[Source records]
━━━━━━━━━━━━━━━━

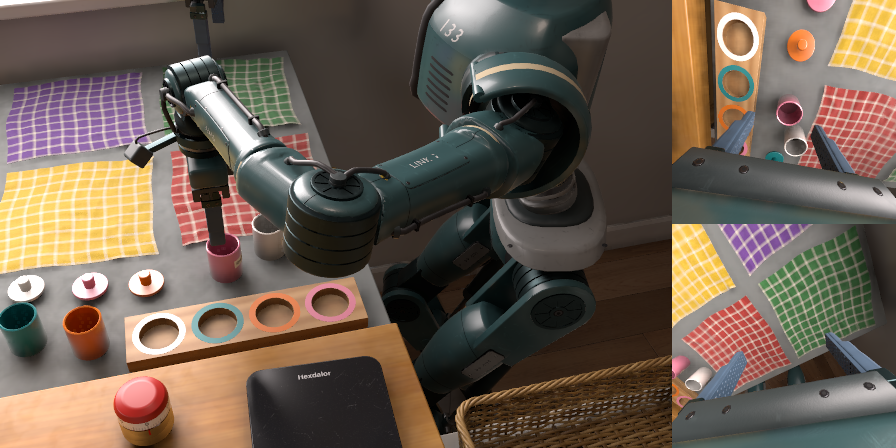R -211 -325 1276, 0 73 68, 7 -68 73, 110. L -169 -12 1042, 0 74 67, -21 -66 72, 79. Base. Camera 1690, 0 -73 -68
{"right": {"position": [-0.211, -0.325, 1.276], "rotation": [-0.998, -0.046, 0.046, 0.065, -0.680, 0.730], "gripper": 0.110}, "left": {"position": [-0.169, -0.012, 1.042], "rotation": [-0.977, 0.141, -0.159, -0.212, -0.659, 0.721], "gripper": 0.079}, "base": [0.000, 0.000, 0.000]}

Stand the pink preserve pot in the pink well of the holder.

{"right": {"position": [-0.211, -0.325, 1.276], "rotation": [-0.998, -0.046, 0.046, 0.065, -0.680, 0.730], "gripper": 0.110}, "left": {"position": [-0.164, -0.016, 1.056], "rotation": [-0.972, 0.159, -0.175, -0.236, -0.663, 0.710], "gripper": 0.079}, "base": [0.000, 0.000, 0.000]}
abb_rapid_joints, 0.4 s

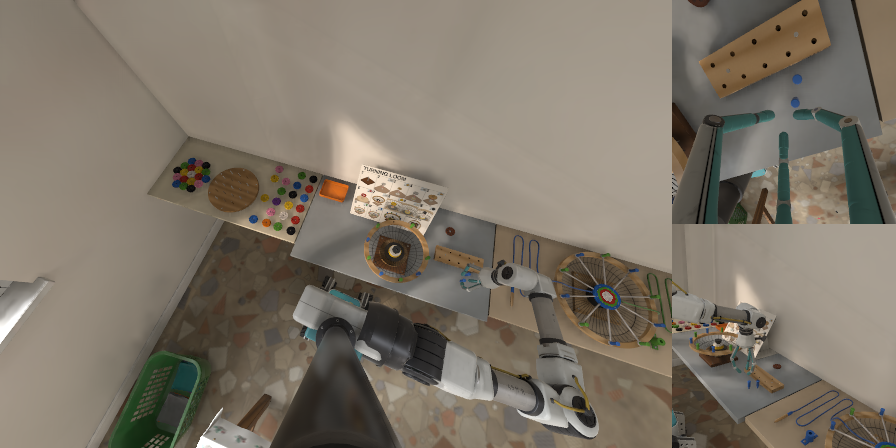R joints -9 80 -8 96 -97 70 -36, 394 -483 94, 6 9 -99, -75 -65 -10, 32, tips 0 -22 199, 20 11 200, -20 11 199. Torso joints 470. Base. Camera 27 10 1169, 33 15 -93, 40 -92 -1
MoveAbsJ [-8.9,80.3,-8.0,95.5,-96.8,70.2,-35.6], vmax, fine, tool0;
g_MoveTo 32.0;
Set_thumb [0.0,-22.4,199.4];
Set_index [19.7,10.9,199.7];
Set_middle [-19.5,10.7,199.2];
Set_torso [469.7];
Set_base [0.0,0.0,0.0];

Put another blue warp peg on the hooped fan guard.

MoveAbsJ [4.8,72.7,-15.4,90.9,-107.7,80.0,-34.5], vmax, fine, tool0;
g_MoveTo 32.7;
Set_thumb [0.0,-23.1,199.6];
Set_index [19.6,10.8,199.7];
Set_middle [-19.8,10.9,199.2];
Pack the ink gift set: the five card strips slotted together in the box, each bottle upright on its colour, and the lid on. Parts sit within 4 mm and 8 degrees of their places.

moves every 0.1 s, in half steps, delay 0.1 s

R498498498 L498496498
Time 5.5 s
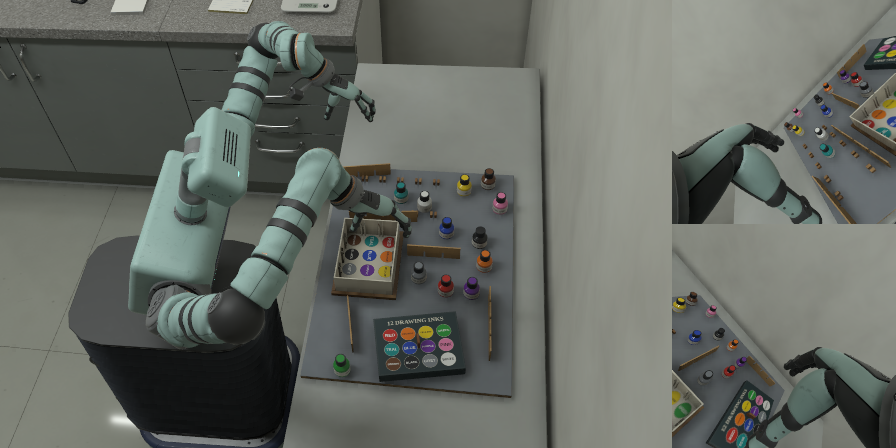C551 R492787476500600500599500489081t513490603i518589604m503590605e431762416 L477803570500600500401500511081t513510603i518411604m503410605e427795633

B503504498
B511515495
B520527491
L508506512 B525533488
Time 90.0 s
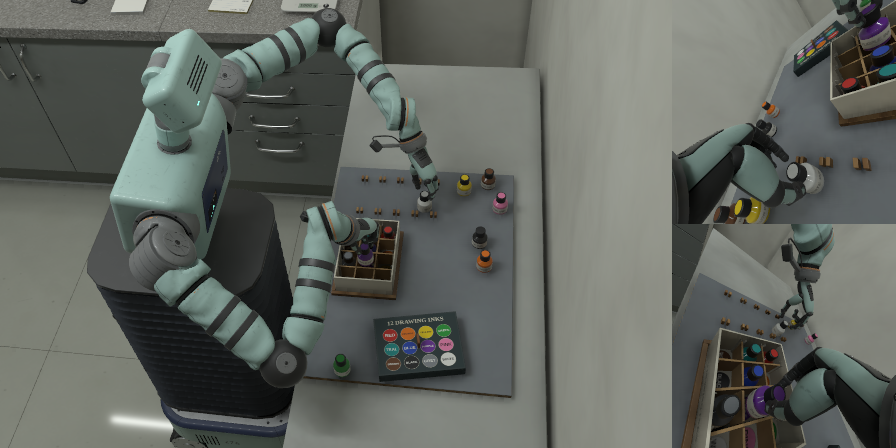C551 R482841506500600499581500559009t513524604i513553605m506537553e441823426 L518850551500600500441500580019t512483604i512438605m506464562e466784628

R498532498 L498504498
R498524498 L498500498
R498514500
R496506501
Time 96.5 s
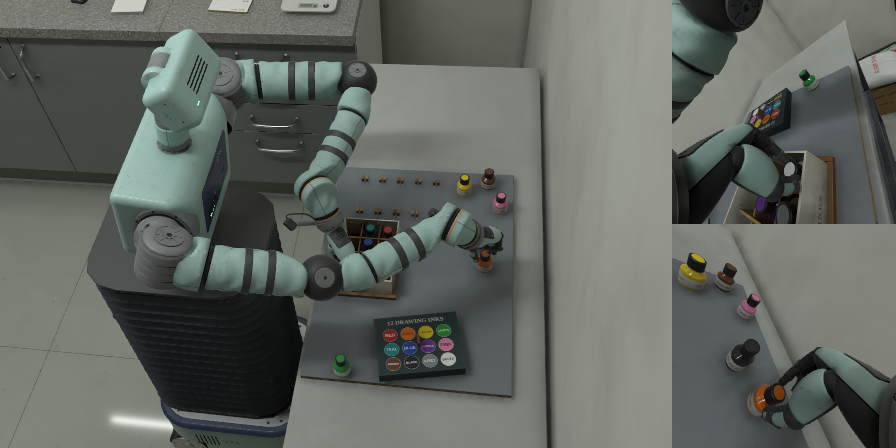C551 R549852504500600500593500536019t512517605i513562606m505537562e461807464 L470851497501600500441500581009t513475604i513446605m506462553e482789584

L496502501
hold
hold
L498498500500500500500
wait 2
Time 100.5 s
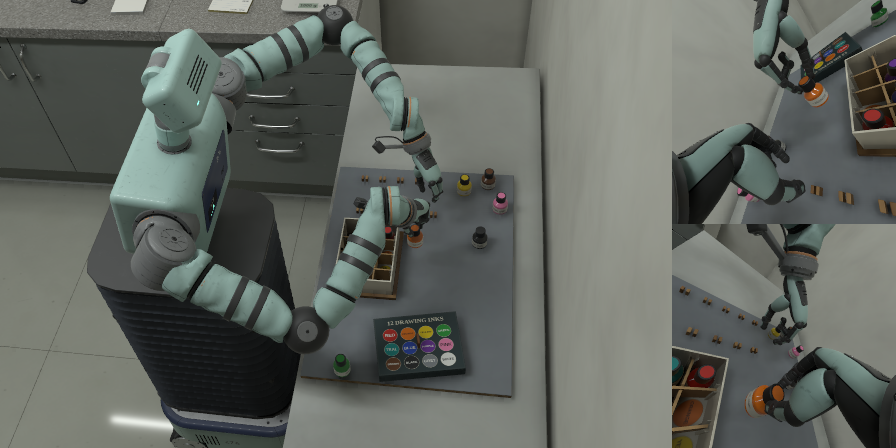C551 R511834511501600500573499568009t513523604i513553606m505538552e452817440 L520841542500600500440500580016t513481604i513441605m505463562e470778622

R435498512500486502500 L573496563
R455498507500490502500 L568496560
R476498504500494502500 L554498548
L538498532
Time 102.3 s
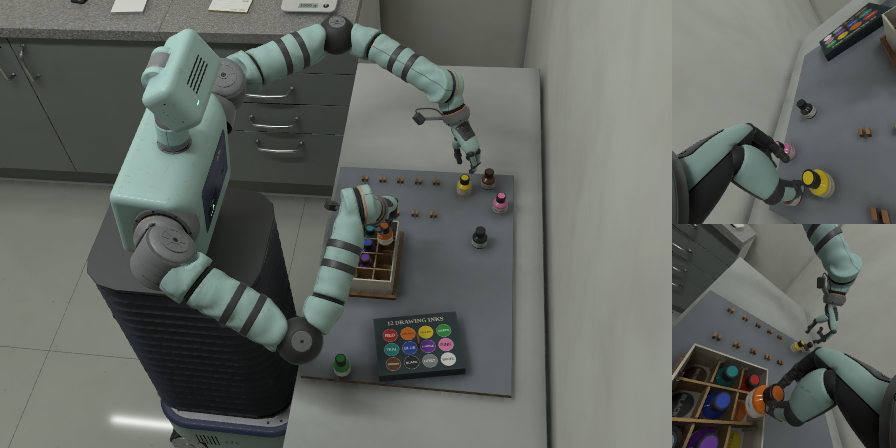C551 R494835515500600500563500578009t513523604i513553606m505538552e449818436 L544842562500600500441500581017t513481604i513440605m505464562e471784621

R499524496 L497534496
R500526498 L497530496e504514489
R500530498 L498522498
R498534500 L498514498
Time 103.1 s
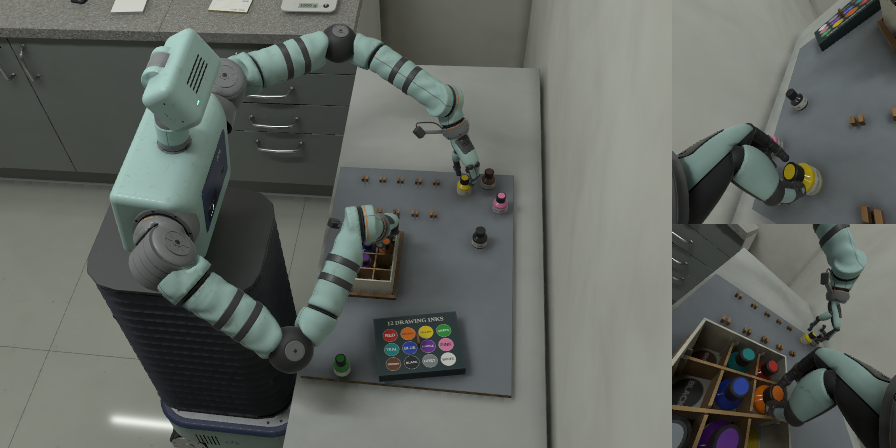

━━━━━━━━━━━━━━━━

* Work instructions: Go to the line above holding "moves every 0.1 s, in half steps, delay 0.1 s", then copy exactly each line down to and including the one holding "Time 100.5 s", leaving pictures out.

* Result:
moves every 0.1 s, in half steps, delay 0.1 s

R498498498 L498496498
Time 5.5 s
C551 R492787476500600500599500489081t513490603i518589604m503590605e431762416 L477803570500600500401500511081t513510603i518411604m503410605e427795633

B503504498
B511515495
B520527491
L508506512 B525533488
Time 90.0 s
C551 R482841506500600499581500559009t513524604i513553605m506537553e441823426 L518850551500600500441500580019t512483604i512438605m506464562e466784628

R498532498 L498504498
R498524498 L498500498
R498514500
R496506501
Time 96.5 s
C551 R549852504500600500593500536019t512517605i513562606m505537562e461807464 L470851497501600500441500581009t513475604i513446605m506462553e482789584

L496502501
hold
hold
L498498500500500500500
wait 2
Time 100.5 s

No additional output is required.